6.6 Final verification, compliance scans and evidence gathering

Automated checks (commands & scripts)

  • Cluster quorum & corosync: pvecm status (expect quorum and online nodes).
  • Firewall status: pve-firewall status and pve-firewall local list.
  • LDAP/AD connectivity: pveum user list and test login via pveproxy or GUI.
  • Backup verification: proxmox-backup-client verify for sample backups, and script to test restore.
  • Ceph health: ceph -s (expect HEALTH_OK) and ceph osd tree.
  • AIDE check: aide --check.

Compliance scans

  • Run CIS benchmark checks for Debian/Proxmox and Windows.
  • Run OpenSCAP where applicable for RHEL nodes.
  • Run vulnerability scans (Qualys/Tenable/Nessus) and remediate critical findings.

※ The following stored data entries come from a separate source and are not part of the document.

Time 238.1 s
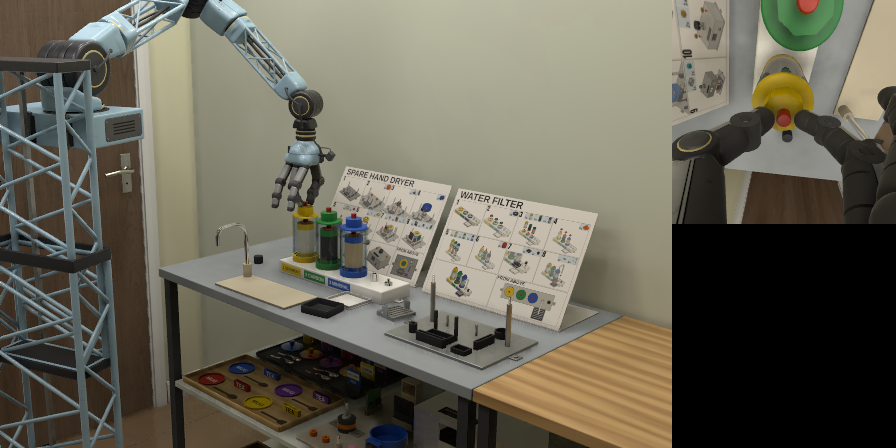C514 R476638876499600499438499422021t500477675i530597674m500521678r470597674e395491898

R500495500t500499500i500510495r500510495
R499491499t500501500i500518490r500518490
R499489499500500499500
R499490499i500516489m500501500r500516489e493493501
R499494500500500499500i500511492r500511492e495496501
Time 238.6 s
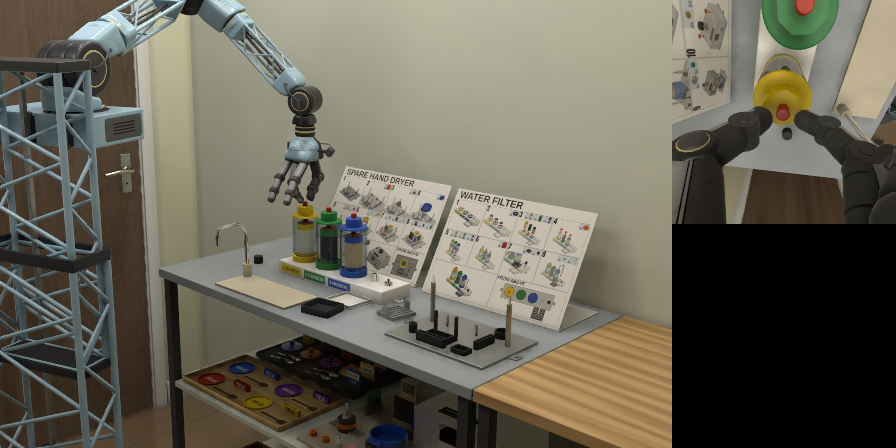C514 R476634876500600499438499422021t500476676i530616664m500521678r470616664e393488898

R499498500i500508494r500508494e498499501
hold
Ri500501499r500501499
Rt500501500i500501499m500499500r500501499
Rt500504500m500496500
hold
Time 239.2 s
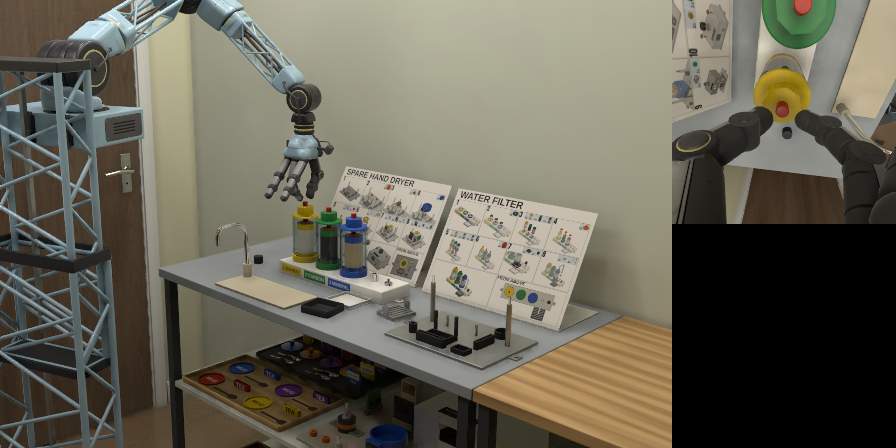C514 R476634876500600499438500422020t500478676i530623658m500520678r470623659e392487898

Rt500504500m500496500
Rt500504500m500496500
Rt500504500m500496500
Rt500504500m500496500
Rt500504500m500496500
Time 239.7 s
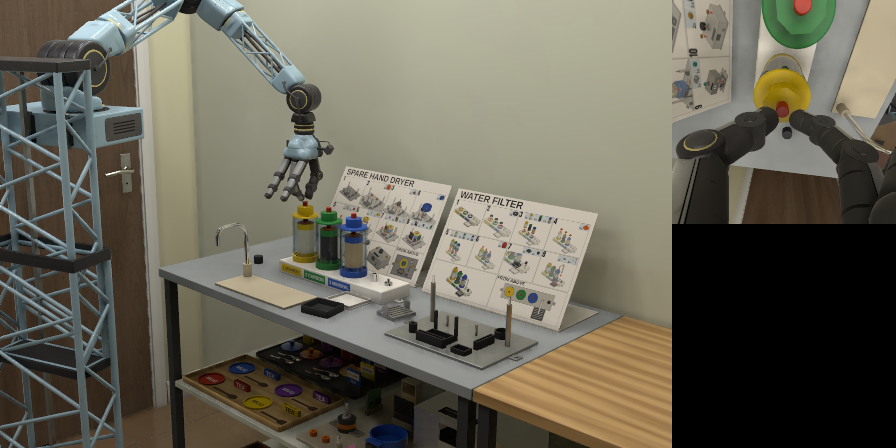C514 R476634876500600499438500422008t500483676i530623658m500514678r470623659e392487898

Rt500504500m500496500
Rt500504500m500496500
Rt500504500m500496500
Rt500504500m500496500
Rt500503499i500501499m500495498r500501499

Evidence to collect for audit

  • Baseline config snapshots (BIOS config, /etc tarball, pvecm corosync.conf snapshots)
  • RBAC and AD/LDAP configuration export (pveum role list, pveum acl list)
  • Firewall rule export (pve-firewall local list --datacenter)
  • Backup job logs and successful restore reports
  • SIEM retention policy and log forwarding configuration
  • Patch and update runbook entries and test results

6.7 Production rollout plan (schedule & steps)

Pre-rollout

  • Notify stakeholders and schedule maintenance window.
  • Take node snapshots/backups and ensure out-of-band access.
  • Apply changes to 1 node in a maintenance window and run full verification list.

Rollout sequence

  1. Apply datacenter-level firewall rules and identity config.
  2. Configure one node’s local firewall and verify management access via jump host.
  3. Integrate with PBS and run initial backup test.
  4. Enable log forwarding and validate on SIEM.
  5. Run compliance scans and remediate immediate high/critical issues.
  6. Roll changes to remaining nodes one at a time.

Rollback plan

  • If lockout occurs: access via IPMI and revert firewall via pve-firewall stop or restore previous firewall config from /etc/pve/firewall/ backups.
  • If backup failures: pause automated backup jobs and restore previous datastore settings.

6.8 Playbooks & automation snippets

Ansible high-level tasks

  • pve_hardening role to apply pve-firewall templates, push rsyslog config, create API tokens, and register PBS jobs.
  • windows_hardening role to apply GPO/DSC, install Sysmon, BitLocker.

Sample Ansible task to create pve firewall rule (pseudo)

- name: Ensure management datacenter alias

  command: pve-firewall local create alias MGMT_NET {{ mgmt_cidr }}

 

- name: Add datacenter rule to allow GUI

  command: pve-firewall local add-rule --datacenter --enable --comment 'Allow GUI from mgmt' --type in --action ACCEPT --proto tcp --dport 8006 --source MGMT_NET

6.9 Runbook sign-off & documentation

  • After successful rollout and verification, update change record and obtain sign-off from network, security, and application owners.
  • Store final baselines and runbook in the configuration management database (CMDB) and archive versions for audit.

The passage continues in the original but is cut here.